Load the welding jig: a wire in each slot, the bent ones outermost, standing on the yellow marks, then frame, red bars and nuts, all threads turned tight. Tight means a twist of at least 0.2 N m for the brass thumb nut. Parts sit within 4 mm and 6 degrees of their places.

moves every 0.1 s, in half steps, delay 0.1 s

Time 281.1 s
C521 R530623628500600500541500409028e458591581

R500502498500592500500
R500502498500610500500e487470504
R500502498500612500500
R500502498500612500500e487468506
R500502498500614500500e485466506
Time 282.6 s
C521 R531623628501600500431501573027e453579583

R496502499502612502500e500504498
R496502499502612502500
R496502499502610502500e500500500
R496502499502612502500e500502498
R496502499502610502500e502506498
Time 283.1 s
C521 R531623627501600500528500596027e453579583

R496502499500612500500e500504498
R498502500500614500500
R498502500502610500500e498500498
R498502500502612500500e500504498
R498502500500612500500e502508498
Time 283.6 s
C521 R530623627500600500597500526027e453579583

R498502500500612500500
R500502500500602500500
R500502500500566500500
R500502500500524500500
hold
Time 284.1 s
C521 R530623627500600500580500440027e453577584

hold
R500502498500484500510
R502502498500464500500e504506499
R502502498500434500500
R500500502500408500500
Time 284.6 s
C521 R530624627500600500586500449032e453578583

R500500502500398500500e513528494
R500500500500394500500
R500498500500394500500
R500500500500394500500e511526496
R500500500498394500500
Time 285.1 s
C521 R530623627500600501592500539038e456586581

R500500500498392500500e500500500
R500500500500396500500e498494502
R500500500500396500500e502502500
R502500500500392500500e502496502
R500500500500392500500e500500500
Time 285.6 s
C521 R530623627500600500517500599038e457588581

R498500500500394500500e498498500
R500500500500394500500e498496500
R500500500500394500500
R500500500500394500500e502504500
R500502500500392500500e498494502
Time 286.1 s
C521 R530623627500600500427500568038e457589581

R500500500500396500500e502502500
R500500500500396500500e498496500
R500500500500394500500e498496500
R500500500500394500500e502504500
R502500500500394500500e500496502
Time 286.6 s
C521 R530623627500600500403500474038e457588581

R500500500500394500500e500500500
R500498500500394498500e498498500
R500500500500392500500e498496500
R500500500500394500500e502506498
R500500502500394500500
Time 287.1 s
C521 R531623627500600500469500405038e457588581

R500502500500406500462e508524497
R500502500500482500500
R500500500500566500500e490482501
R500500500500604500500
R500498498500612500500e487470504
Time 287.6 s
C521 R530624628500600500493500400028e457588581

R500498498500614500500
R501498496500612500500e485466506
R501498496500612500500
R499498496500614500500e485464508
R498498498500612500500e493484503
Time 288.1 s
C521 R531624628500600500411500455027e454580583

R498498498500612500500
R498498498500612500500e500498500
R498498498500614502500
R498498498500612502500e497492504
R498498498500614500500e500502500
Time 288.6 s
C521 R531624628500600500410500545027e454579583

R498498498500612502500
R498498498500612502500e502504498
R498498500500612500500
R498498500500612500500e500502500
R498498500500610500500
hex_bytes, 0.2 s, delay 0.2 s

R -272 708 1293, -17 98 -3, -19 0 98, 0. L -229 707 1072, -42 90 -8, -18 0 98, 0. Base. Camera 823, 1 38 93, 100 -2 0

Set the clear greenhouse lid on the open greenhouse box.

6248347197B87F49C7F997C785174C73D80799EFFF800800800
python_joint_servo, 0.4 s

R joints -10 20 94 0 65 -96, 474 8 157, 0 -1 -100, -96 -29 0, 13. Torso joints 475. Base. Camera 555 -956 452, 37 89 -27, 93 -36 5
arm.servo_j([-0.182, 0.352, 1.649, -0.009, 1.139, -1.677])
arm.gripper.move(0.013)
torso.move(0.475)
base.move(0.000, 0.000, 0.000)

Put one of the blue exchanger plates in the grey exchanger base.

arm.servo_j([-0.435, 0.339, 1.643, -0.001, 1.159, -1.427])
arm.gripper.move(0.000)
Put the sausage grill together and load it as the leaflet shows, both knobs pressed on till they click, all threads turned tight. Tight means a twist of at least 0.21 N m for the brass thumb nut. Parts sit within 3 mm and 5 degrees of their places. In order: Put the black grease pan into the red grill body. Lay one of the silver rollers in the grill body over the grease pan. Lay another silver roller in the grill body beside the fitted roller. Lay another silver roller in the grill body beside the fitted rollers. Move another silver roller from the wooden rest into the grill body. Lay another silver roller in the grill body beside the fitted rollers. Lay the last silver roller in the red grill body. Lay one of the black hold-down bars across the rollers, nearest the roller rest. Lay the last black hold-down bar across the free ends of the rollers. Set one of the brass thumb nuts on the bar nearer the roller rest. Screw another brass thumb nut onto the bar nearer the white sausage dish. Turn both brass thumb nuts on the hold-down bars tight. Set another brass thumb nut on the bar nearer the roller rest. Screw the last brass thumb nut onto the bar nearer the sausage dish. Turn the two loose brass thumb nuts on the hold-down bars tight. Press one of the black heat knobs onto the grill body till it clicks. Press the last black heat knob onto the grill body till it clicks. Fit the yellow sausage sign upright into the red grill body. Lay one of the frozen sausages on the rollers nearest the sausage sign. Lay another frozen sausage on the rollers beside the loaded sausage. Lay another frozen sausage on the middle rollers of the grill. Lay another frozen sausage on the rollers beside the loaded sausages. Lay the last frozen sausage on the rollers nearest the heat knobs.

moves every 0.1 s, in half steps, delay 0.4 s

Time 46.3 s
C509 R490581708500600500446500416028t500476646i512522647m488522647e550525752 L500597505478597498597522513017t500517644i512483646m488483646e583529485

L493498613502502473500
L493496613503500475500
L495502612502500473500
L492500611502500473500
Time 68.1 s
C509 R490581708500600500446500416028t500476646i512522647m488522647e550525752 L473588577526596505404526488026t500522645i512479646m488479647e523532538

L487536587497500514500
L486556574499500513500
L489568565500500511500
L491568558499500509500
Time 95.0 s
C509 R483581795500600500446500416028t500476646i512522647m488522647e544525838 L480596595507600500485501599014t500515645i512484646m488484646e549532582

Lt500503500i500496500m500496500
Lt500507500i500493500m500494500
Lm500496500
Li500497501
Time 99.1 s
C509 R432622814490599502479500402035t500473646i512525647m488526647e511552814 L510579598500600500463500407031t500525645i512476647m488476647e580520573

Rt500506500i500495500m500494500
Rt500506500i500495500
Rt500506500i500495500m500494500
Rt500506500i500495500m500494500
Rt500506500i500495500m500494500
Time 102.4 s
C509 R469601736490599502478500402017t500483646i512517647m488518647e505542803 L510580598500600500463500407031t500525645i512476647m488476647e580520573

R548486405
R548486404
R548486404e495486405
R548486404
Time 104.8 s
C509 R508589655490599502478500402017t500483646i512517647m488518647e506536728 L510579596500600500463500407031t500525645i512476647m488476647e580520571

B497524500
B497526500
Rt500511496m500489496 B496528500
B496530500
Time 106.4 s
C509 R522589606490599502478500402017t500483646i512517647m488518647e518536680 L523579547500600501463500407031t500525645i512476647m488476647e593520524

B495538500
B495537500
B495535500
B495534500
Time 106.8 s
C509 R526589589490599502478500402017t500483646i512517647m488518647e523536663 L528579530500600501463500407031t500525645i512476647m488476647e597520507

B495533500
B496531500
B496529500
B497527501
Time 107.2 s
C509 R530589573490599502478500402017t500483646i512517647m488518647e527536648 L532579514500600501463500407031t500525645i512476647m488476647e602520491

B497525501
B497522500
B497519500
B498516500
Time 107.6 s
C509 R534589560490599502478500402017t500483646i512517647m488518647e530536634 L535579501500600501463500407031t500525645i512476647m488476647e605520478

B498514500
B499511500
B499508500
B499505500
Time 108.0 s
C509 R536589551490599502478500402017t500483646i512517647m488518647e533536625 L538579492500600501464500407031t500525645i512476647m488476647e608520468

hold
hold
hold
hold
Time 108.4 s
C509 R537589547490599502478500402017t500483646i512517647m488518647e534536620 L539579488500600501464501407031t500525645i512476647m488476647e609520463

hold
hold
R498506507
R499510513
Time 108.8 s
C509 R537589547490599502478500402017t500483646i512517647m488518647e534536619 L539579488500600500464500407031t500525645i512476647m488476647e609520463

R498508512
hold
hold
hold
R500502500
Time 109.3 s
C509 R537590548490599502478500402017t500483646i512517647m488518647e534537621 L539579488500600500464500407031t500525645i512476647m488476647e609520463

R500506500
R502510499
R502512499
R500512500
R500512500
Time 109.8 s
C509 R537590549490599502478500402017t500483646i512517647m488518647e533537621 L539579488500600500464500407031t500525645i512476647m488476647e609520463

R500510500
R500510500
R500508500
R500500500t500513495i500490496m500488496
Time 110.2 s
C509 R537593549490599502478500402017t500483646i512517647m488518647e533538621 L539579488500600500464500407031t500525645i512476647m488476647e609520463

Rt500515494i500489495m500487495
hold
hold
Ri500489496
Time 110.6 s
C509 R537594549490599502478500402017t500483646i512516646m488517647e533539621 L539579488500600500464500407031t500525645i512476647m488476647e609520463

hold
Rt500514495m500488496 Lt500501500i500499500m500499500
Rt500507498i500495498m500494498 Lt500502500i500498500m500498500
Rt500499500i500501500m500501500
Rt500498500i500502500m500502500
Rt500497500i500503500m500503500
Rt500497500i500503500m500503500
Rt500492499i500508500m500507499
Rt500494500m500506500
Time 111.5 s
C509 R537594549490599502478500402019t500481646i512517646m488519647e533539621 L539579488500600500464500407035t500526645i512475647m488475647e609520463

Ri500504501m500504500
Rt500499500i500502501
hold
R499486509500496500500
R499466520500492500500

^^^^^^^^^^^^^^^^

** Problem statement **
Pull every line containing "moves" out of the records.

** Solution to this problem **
moves every 0.1 s, in half steps, delay 0.1 s
moves every 0.1 s, in half steps, delay 0.4 s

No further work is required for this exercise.